Invalido com’ero,  guardavo con invidia e ammirazione i balestrucci sfrecciare nel cielo e l’amico che arrivava in albergo dopo ore e ore di bicicletta, beato lui.

Nell’agosto del 1978 dopo l’esame di maturità ripartìì in bicicletta questa volta da solo diretto al porto di Ancona per imbarcarmi sul traghetto per Patrasso. Avevo un punto di riferimento in alcuni conoscenti di Bologna che campeggiavano nell’isola di Andros. Mi recai da loro. Furono ospitali e gentili con me, però si comportavano come se fossero a Bologna: usavano nel parlare tutto il repertorio delle famiglie borghesi emiliane: gente civile, per carità, ma io ero andato in Grecia in cerca di altro: mito e poesia volevo trovare e la strada che mi avrebbe portato metodicamente all’arte e all’artistica donna che mi mancava. Il mio reperto doveva essere   quell’armonia che rimane nascosta alla maggior parte delle persone ma è molto più forte e significativa di quanto è visibile ai più.

 

Il 9 agosto  salii sull’imbarcazione che dal porto di Andros mi recava lontano da quei compagni di tenda con i quali non avevo argomenti comuni: erano tutt’altre persone dai contubernali di Debrecen ricordati più volte. Ero felice di essere solo con la mia bicicletta, una Bianchi da corsa.

Osservavo il chiarore dei flutti spumeggianti  solcati dal veicolo marino.  Biancheggiava la scia del traghetto come un sentiero in mezzo a una pianura erbosa che fluttua al vento sonoro.

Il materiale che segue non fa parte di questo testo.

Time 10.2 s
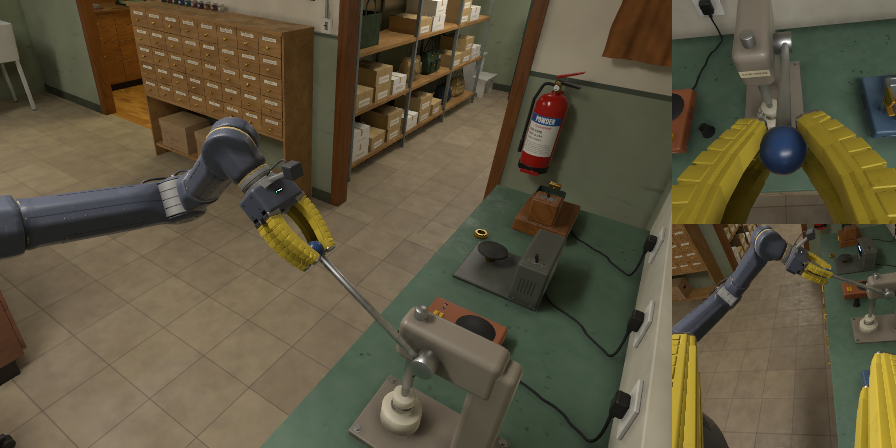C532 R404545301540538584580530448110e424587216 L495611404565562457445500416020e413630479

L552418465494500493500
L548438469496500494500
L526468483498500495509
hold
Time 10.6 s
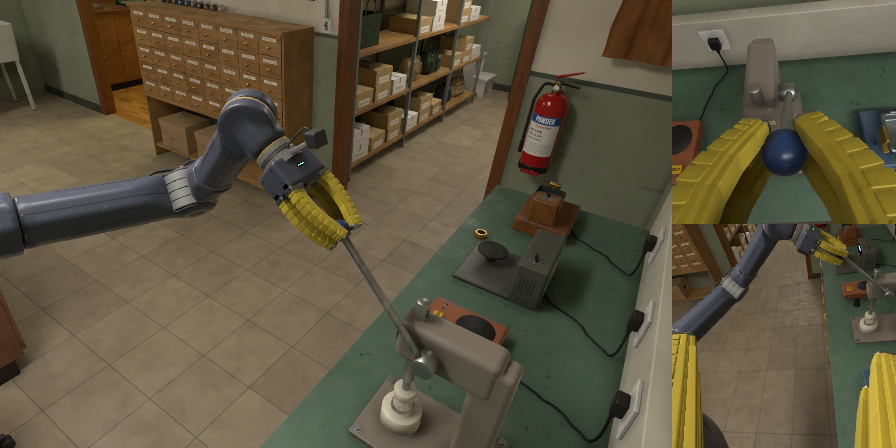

Sbarcai a Tenos dove volevo prendere un altro battello per arrivare a Delo, l’isola sacra che diede i natali ai due occhi del cielo. Ma le corse di quel giorno erano già tutte finite: dovevo aspettare la mattina seguente. Cercai un ostello dove passare la notte, fissai un giaciglio, quindi mi chiesi come impiegare sensatamente e proficuamente il resto della giornata che non volevo sprecare, cioè passare senza attività valide a potenziare il corpo e la mente.

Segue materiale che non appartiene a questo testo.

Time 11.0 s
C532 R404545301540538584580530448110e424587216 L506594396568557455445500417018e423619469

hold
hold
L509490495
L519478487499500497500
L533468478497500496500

Potevo girare l’isola liberamente, ossia senza l’obbligo che avevo avuto ad Andros di presentarmi ai conoscenti di Bologna che mi aspettavano a ore, determinate da loro, per entrare in un enorme gommone motorizzato e andare stipati  in cerca di baie deserte dove arrostire salsicce affumicando la santa luce del cielo. Come facevano i consumisti di Debrecen la sera che corsi via per andare  a trovare Elena santa.

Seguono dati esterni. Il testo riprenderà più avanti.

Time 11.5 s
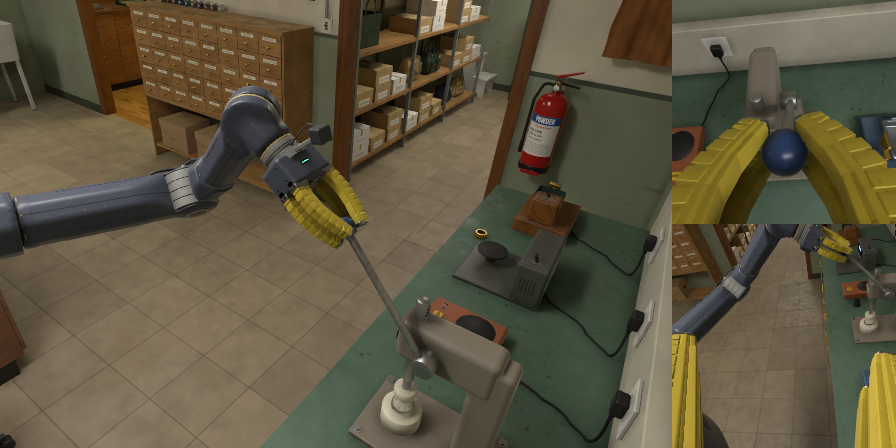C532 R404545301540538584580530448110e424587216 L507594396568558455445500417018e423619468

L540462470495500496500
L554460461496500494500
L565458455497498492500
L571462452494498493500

Dopo due giorni passati con tanta noia volevo ricaricarmi di energie vitali e morali. Sul mezzogiorno, lavati gli stracci sudati che poi distesi perché si asciugassero sopra lo zaino appoggiato sul materasso disteso nella terrazza del povero ostello, cominciai a pedalare seminudo nel sole mentre venivo accarezzato dall’aria pregna di aromi marini, vegetali e terrestri: respirandola lietamente a pieni polmoni, sentivo di partecipare a una festa della natura profumata calda e luminosa come una bella ragazza piena di salute, di gioia, di vita. Le cime degli alberi, i musi degli animali, i visi umani apparivano sereni, pieni di luce, promesse e speranze.

Con gli occhi stenebrati del tutto vedevo  i raggi del sole danzare tripudi  vivaci sulla grande tavola liscia e violacea del mare, quindi balzare sui declivi dei monti dove li festeggiavano gli innumerevoli  cori delle cicale pazze di sole, dove i penduli fichi stillavano gocce capaci di  moltiplicare i sorrisi del dio che nutre la vita. Mi chiedevo se ero ancora su questa terra o già in paradiso.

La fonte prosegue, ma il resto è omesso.